Isto era verdade nas sociedades rurais, onde o sistema cooperativo era fundamental para que se alcançassem os objetivos do grupo: boas colheitas ou cuidado excelente do rebanho. Adicione-se a isto a diminuta rede de contatos que a vida rural permitia. Os encontros nas festas ou aos domingos nos eventos religiosos eram a única forma de expandir os contatos, o que era valorizado.
Com a gradativa transferência para o ambiente urbano, os contatos extrafamiliares foram se intensificando e, inversamente, a qualidade deles foi sendo comprometida. Cada vez se conhece mais gente com as quais se têm um relacionamento formal. Trabalha-se em empresas e corporações, em um ambiente competitivo, onde cada qual precisa mostrar suas habilidades e talentos e onde o colega pode ser uma ameaça ao desenvolvimento ou crescimento profissionais. São as “amizades profissionais”. Evidência disto é o surgimento dos networks, redes de relacionamentos profissionais onde, na medida do possível e conveniência, há algum tipo de ajuda comunitária.
Os meios de comunicação tiveram sua contribuição. A mesma notícia é vista por milhões, a mesma piada ouvida por toda a rede de relacionamentos, os mesmos programas são assistidos por expressiva maioria dos conhecidos. Esta massificação torna as conversas problemáticas porque é difícil trazer algo novo ou diferente. No mais das vezes, as conversas acrescentam algo para alguém que não teve a oportunidade de ver o que as mídias trouxeram. Com a recente customização da programação, onde cada qual pode ver o que lhe interessa na hora em que está disponível, sem a necessidade de estar à frente do televisor no horário predeterminado pela emissora, se produz a massificação pela audiência do que interessa.
Este processo de tornar-se um entre milhões gerou, no meu entender, alguns comportamentos típicos da geração solidão. O primeiro deles é a necessidade de postar selfies todos os dias, forma um tanto patológica de pedir que as pessoas olhem para a pessoa. Isto me faz lembrar da Elaine, quando criança, que pedia: “tio, olha prá mim!” A cada post uma ansiedade para saber quantos likes teve.

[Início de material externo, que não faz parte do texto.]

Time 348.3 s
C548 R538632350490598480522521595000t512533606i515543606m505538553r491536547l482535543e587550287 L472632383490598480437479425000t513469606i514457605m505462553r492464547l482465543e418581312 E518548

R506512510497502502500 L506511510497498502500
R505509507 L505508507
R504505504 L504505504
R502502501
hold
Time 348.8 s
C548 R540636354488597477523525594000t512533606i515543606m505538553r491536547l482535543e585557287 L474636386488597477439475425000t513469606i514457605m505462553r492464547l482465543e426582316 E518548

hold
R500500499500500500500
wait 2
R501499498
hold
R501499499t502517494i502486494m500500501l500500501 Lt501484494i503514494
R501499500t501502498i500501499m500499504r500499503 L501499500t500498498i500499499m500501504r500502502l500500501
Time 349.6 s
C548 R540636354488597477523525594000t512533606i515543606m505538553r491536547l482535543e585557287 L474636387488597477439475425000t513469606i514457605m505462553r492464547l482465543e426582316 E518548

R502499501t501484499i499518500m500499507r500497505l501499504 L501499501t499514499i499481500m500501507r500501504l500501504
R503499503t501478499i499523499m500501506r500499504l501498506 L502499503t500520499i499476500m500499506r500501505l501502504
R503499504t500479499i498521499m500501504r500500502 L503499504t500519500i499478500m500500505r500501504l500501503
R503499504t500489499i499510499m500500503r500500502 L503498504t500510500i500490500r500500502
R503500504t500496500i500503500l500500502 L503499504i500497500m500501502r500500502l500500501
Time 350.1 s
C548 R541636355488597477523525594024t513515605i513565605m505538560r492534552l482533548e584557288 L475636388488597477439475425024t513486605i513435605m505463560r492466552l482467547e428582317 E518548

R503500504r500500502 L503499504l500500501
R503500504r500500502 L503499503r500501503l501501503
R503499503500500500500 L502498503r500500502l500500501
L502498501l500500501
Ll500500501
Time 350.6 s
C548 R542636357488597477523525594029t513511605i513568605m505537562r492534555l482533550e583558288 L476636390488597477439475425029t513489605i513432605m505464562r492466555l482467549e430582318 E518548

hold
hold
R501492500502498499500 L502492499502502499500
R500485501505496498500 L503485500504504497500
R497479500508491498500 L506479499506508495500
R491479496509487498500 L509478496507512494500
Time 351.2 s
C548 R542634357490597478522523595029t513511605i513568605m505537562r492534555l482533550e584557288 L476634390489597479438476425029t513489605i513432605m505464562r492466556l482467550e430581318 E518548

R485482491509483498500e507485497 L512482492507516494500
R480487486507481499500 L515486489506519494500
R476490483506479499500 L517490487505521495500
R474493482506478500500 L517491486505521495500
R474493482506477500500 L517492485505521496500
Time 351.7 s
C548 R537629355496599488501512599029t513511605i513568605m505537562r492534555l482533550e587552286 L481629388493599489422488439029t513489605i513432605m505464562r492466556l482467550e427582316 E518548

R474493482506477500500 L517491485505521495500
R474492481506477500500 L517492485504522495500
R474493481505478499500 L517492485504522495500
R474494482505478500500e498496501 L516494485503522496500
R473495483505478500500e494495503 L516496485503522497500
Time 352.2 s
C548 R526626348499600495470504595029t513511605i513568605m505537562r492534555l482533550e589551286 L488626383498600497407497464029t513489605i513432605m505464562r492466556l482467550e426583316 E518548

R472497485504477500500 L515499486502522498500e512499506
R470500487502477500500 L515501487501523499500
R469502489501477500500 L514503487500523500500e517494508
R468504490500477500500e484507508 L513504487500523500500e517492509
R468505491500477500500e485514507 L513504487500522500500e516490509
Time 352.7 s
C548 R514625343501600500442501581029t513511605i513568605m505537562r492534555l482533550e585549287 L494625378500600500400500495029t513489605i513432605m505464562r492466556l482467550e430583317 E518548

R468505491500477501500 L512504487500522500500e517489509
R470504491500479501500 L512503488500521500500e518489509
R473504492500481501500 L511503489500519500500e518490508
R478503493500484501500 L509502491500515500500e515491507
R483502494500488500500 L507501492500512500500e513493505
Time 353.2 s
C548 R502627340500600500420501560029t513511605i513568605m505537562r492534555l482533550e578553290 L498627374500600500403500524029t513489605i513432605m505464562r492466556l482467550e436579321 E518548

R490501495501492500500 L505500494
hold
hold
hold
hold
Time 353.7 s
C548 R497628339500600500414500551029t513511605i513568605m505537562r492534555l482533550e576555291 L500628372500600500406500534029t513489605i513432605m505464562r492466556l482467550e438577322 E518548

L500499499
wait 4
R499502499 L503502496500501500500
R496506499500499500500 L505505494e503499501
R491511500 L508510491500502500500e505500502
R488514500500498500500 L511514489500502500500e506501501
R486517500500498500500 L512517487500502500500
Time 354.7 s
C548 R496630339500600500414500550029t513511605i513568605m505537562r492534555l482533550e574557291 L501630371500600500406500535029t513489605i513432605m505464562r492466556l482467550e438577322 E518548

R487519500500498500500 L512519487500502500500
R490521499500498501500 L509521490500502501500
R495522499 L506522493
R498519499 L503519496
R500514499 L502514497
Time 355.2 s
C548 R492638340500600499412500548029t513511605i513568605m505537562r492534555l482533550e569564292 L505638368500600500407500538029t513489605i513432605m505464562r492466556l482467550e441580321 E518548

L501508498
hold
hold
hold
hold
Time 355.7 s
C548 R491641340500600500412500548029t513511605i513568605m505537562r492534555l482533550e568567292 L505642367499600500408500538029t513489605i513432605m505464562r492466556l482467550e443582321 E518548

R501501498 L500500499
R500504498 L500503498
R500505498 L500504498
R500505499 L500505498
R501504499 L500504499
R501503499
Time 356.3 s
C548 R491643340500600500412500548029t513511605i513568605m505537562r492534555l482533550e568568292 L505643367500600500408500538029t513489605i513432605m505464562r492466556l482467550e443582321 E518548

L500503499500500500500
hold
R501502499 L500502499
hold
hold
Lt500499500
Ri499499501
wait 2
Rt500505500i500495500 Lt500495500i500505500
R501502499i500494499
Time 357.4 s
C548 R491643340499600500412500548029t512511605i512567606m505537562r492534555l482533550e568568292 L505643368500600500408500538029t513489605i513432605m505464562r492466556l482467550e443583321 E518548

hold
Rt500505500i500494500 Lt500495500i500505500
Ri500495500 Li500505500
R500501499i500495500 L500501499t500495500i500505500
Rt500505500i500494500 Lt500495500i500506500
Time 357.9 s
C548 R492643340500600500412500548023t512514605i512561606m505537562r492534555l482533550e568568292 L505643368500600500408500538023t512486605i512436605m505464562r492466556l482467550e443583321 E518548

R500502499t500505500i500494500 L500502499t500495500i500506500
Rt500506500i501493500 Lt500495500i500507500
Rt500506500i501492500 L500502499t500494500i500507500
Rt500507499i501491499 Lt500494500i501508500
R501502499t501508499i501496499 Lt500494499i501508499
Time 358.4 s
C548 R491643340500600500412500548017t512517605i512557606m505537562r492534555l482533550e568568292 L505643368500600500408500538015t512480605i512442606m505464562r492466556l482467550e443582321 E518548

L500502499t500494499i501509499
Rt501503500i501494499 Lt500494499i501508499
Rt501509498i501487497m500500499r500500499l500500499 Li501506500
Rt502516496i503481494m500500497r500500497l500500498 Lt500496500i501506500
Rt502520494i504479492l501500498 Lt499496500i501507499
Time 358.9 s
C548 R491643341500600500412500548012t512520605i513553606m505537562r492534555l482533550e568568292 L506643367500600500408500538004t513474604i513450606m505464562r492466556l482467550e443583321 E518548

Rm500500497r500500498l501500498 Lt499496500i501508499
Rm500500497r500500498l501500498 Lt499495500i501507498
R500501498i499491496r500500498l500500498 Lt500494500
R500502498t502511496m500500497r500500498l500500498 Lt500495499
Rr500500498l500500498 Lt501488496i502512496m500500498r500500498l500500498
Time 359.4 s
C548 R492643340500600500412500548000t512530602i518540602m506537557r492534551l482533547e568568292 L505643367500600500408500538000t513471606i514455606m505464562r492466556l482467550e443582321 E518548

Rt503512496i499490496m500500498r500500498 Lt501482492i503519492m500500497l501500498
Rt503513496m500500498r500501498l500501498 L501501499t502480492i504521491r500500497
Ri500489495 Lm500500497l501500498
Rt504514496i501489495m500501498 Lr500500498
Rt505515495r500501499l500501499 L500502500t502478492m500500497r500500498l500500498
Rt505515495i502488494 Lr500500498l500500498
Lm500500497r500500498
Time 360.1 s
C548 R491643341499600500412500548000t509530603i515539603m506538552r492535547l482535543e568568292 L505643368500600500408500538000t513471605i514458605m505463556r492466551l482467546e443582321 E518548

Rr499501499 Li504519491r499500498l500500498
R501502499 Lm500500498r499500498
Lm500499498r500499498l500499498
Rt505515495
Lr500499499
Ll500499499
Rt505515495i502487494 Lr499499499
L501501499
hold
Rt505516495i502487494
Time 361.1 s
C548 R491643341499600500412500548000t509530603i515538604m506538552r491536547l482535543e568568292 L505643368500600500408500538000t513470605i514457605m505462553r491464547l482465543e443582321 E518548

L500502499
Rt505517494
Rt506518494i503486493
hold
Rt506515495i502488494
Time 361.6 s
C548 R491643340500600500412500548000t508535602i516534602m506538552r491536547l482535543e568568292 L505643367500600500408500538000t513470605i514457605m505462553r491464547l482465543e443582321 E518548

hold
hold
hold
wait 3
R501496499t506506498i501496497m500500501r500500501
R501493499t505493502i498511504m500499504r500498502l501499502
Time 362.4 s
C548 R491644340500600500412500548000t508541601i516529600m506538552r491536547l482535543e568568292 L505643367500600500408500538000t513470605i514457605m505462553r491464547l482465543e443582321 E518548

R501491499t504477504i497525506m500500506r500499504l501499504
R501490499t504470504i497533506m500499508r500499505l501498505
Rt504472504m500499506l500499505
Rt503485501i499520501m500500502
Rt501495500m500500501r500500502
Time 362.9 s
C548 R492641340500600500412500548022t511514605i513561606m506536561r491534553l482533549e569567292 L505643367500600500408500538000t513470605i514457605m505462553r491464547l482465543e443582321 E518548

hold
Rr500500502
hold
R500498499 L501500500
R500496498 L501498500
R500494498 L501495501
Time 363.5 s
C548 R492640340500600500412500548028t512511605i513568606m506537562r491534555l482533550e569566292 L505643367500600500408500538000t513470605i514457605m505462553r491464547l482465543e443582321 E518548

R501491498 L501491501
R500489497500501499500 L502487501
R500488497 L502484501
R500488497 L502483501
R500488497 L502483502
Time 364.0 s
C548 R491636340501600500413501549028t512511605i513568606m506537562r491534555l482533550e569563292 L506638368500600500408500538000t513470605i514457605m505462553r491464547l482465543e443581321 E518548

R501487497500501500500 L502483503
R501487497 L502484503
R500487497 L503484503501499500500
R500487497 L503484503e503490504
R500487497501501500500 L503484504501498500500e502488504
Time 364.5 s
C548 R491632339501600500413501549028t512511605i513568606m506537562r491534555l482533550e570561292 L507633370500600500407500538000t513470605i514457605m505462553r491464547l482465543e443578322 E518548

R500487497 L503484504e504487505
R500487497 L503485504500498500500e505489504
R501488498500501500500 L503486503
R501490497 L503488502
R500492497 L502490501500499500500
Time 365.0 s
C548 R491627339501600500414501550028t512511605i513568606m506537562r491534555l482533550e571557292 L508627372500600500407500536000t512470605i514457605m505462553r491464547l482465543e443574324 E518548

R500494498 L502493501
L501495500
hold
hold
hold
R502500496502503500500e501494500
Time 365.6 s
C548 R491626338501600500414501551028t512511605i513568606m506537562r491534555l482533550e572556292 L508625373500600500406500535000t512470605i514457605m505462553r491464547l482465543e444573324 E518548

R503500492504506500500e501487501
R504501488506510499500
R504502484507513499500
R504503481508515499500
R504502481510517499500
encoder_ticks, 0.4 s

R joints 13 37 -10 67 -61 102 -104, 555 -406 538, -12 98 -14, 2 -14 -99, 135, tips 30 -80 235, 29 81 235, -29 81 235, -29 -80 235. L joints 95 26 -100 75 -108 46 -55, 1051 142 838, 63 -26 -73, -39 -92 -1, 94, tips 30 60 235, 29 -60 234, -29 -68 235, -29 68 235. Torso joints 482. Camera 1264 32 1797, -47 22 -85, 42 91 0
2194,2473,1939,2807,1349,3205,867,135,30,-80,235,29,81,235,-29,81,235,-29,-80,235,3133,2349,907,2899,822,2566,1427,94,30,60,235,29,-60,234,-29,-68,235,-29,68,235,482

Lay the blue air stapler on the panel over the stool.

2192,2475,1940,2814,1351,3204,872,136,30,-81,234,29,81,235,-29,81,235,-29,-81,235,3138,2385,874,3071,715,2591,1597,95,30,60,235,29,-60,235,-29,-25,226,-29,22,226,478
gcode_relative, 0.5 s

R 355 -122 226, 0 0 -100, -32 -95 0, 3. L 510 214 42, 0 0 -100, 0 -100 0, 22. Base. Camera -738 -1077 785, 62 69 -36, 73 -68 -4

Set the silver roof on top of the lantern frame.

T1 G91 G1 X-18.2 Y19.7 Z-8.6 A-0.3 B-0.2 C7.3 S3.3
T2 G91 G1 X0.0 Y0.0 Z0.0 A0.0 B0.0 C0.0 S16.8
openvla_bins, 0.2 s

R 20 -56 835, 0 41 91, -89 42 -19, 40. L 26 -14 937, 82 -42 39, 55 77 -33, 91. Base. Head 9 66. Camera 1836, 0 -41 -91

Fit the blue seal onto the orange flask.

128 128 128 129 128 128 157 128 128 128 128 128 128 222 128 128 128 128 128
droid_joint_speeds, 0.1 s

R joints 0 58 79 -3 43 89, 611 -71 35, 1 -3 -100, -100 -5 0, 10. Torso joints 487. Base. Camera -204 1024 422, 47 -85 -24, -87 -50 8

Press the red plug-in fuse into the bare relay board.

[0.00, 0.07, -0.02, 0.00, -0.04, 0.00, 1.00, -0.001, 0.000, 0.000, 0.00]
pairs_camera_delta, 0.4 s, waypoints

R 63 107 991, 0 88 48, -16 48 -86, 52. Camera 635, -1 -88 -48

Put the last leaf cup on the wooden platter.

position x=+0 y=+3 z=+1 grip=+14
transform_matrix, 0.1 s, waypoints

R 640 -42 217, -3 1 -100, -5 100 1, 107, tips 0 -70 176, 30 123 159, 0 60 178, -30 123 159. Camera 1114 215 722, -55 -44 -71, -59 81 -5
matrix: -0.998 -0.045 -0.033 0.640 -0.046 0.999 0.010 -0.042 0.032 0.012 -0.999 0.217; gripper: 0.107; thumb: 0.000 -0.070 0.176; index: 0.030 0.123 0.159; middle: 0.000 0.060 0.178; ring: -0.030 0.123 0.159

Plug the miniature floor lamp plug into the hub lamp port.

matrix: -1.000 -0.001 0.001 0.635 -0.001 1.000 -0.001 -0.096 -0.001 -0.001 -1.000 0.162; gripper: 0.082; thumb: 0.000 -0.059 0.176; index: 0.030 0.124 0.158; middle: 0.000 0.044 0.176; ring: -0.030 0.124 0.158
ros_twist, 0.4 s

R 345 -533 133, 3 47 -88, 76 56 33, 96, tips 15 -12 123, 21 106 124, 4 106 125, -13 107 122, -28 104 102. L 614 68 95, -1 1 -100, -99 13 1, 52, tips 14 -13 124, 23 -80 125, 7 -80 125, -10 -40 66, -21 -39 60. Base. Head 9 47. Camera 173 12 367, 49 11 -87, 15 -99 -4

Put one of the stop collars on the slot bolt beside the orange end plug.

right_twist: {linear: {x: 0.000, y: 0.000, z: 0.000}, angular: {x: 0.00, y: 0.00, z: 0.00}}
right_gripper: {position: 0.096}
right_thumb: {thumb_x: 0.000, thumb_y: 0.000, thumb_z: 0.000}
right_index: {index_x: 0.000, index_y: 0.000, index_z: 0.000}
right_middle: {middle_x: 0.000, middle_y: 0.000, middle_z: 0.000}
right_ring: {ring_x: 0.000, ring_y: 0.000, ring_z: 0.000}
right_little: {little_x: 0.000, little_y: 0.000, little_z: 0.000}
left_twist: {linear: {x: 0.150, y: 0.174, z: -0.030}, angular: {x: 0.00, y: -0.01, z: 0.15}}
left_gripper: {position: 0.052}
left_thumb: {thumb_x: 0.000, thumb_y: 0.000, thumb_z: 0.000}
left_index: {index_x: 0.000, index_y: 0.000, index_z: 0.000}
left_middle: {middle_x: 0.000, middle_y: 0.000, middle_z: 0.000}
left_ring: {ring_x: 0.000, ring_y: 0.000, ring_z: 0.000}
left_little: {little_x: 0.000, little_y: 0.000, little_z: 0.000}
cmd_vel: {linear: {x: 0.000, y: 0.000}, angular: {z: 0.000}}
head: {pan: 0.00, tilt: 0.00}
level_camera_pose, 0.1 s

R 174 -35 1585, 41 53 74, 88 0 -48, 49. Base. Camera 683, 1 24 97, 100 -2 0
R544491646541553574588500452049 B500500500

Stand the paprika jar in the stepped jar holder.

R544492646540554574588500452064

Outro comportamento é a onda das tatuagens. Acho que isto é uma forma de busca de identidade pelo diferencial que os desenhos ou símbolos afixados ao corpo pode dar. É uma forma de dizer: olha como sou diferente! Quanto mais tatuagem, mais garantia de chamar a atenção e ser notado.
As competências da vida em sociedade, do relacionamento, do olhar no olho, das leituras facial e corporal estão caindo em desuso. O que vale são os ícones, carinhas das mais variadas formas que até dicionário já exigem para saber o que querem dizer. Não mais se precisa ter palavras: basta uma coleção de carinhas (emojis)!
Salvo engano de alguém que se coloca pessimista, estamos regredindo para os tempos da caverna quando, por falta de vocabulário, se sentavam à volta da fogueira para contemplar as labaredas.